The following table summarizes the support available in existing languages for the above features and static type safety:

	C/Asm	Safe-C	CCured	Cyclone	Vault	Java	ML	Haskell
Representation	?Y?			?Y?	?Y?
Complete Mutability	?Y?	?Y?	?Y?	?Y?	?Y?	?Y?
Consistent Mutability							?Y?	?Y?
Static Type Safety				?Y?	?Y?	?Y?	?Y?	?Y?
Poly. Type Inference							?Y?	?Y?

In this paper, we present a new type system and formal foundations for a safe systems programming language that supports all of the above features.
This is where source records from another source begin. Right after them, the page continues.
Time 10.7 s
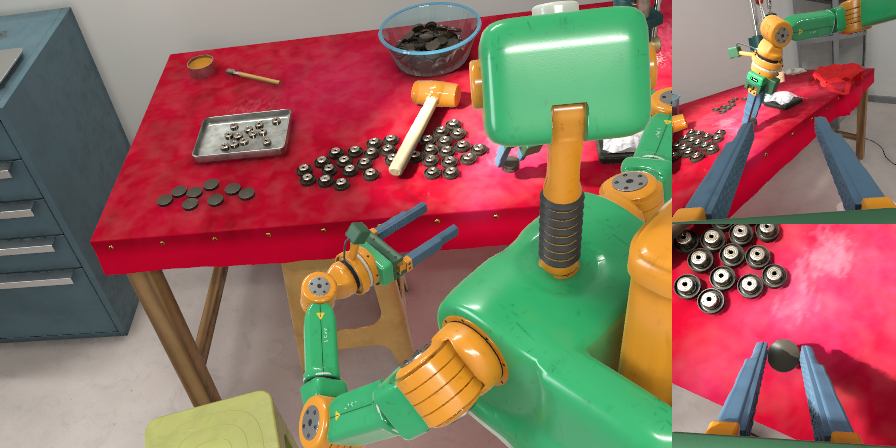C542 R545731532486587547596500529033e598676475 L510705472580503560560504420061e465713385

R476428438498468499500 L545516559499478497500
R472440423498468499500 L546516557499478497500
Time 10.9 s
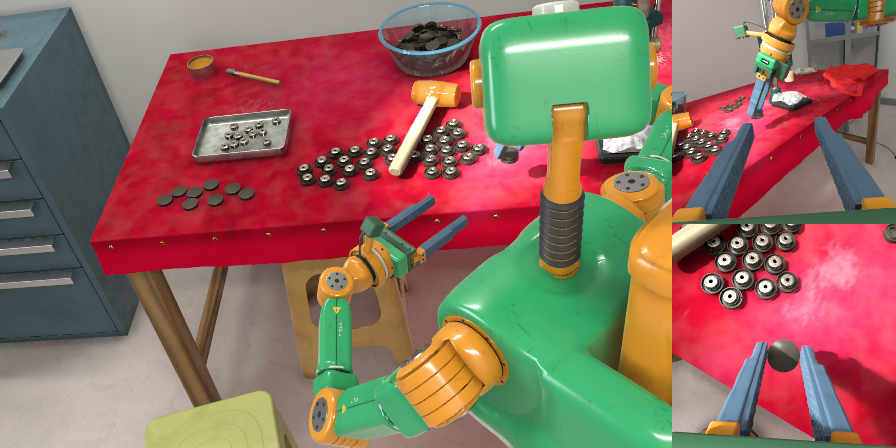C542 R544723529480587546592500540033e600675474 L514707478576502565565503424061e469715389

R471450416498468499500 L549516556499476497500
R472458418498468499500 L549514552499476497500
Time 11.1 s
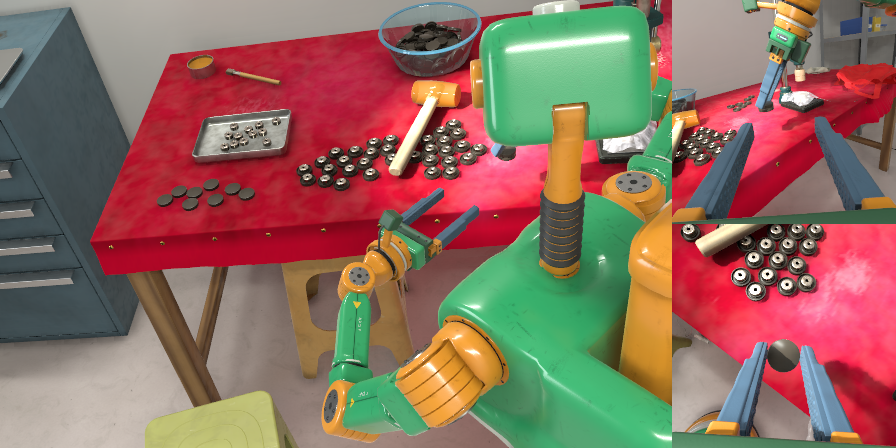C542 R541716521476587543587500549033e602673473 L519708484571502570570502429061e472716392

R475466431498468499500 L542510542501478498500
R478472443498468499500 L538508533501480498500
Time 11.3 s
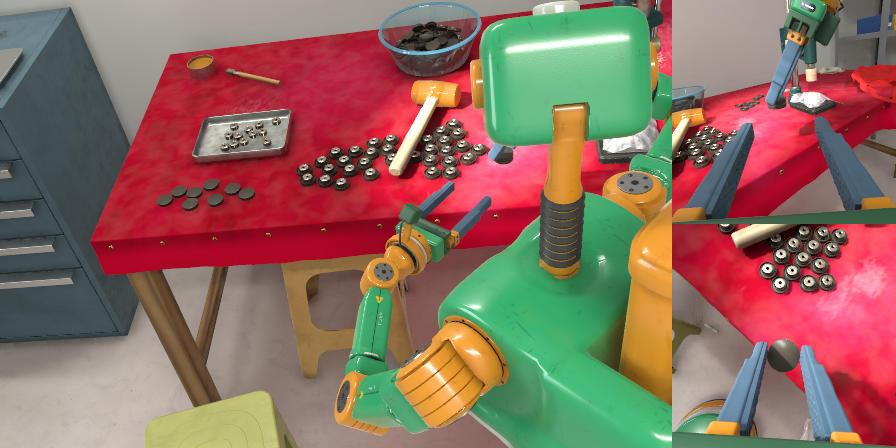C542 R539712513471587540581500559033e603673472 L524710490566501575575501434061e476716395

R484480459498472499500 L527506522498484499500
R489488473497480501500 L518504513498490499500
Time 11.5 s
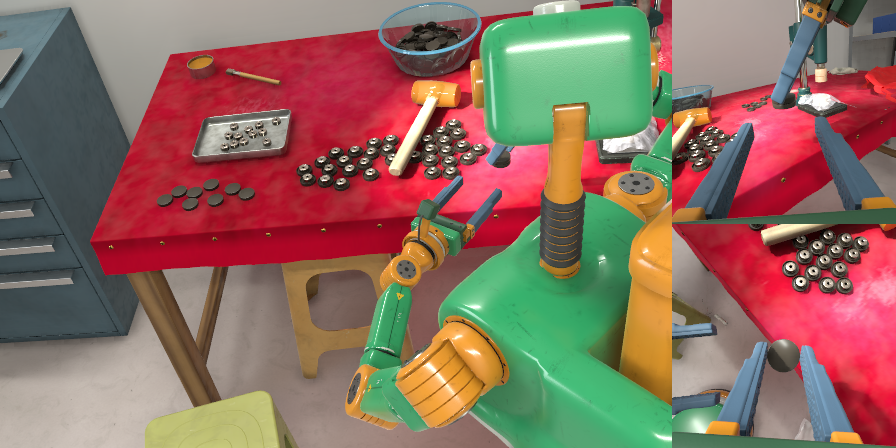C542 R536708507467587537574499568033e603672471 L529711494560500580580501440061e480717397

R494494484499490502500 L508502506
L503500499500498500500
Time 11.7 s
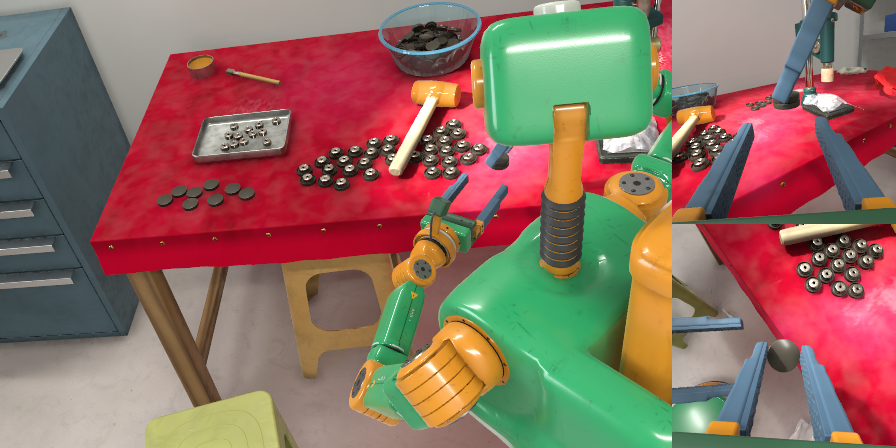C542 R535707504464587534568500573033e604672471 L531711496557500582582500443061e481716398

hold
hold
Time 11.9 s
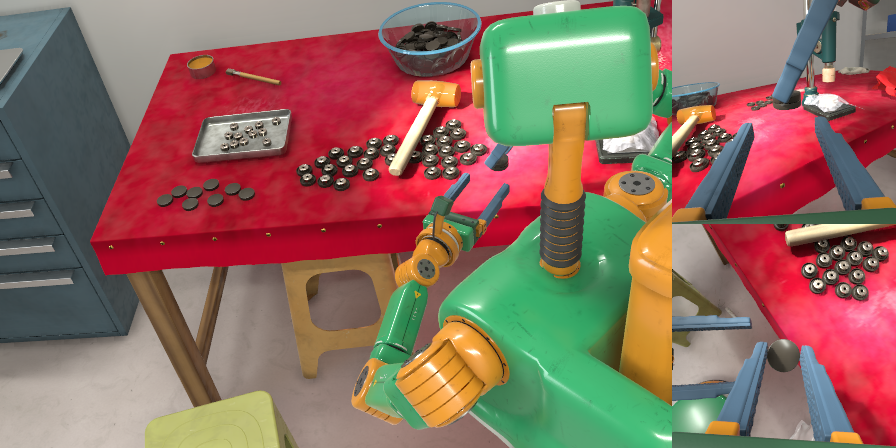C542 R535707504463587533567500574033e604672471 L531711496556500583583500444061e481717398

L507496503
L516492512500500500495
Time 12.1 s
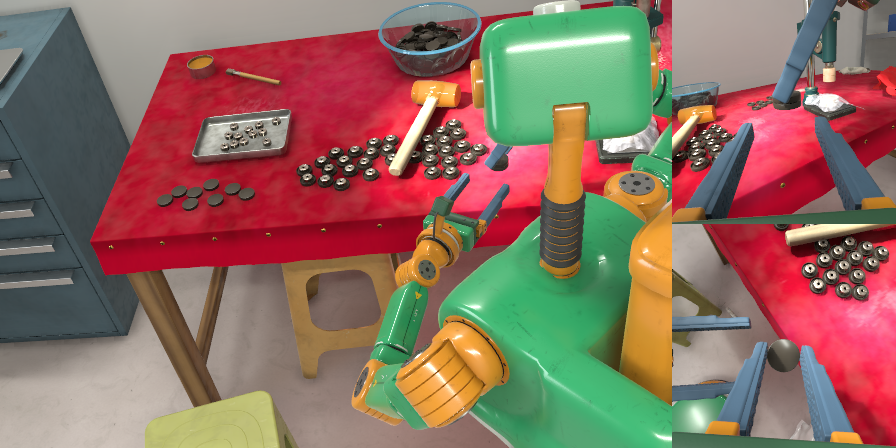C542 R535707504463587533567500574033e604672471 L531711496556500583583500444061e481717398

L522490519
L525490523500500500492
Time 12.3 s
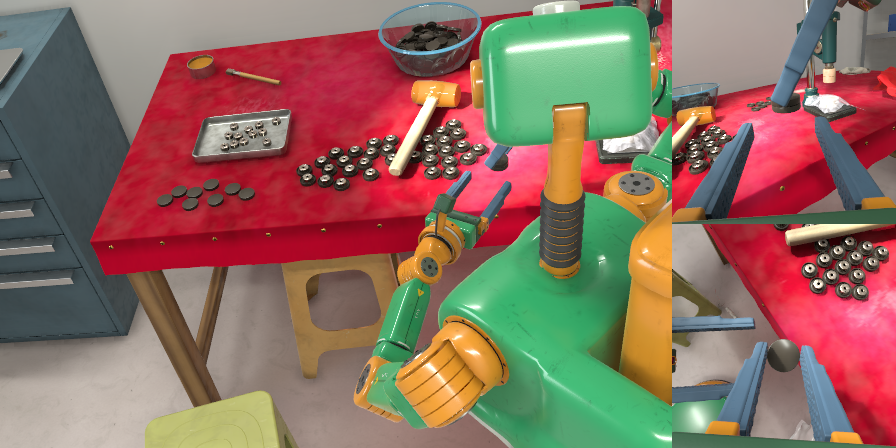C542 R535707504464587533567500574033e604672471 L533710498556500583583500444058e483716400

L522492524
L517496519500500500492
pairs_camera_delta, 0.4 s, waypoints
The combination of mutability and unboxed representation presents several challenges for type inference. Mutability is an attribute of the location storing a value and not the value itself. Therefore, two expressions across a copy boundary (ex: arguments copied at a function call) can differ in their mutability. We refer to this notion of mutability compatibility of types as copy compatibility. Copy compatibility creates ramifications for syntax-directed type and mutability inference. Type inference is further complicated due to well known problems with the interaction of mutability and polymorphism [25]. This has forced a second-class treatment of mutability in ML-like languages and a lack of inferred polymorphism in others.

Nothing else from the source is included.